Quelques mois plus tard, Jake a commencé une thérapie, et il rentrait parfois à la maison silencieux.
« Tu veux un nouvel endroit pour lire ? »
Il s'est assis par terre avec Milo et a dit : « J'ai le droit d'être en colère », et Milo a donné des coups de queue.
À un moment donné, j'ai regardé l'endroit vide où se trouvait la chaise et j'ai décidé de le remplir avec quelque chose qui ne serait pas un rappel constant du traumatisme que vivait Jake.
J'ai trouvé une chaise grise ordinaire dans un magasin d'occasion, je l'ai achetée et je l'ai ramenée à la maison en guise de surprise.
« Tu veux un nouvel endroit pour lire ? », ai-je demandé à Jake après avoir transporté la chaise jusqu'à l'appartement.
Jake l'a regardé avec méfiance. « Est-ce qu'elle renferme des secrets ? », a-t-il plaisanté.

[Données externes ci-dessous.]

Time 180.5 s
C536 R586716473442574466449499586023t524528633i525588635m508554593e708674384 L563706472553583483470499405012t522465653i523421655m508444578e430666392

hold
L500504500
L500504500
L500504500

Ou plutôt, a-t-il à moitié plaisanté. Je lui ai serré la main.
« Je n'arrête pas de penser à grand-mère. »
« Ce n'est qu'un meuble », ai-je dit. « Pas de notes cachées, je te le promets. » Il a acquiescé. Nous l'avons placée à l'endroit où se trouvait la vieille chaise. Milo a reniflé une fois, a sautillé et a posé son menton sur ses pattes avant repliées.
Ce soir-là, Jake s'est assis dans le nouveau fauteuil avec un livre qu'il voulait lire depuis des mois.
Je l'ai observé alors qu'il avait l'air distrait de sa lecture.
« Je n'arrête pas de penser à grand-mère », a-t-il dit.
« Je veux une maison qui ne cache pas les choses. »
« Moi aussi », ai-je répondu. Il fixait simplement l'endroit où se trouvait auparavant la vieille chaise.
« Je veux une maison où l'on ne cache rien », a-t-il dit. « Pas d'histoires inventées. »
J'ai glissé ma main dans la sienne. « Nous ferons en sorte de construire une maison comme ça. »
Milo s'est installé sur les genoux de Jake et s'est endormi tandis que nous étions assis tous les deux à réfléchir à l'avenir que nous voulions construire ensemble.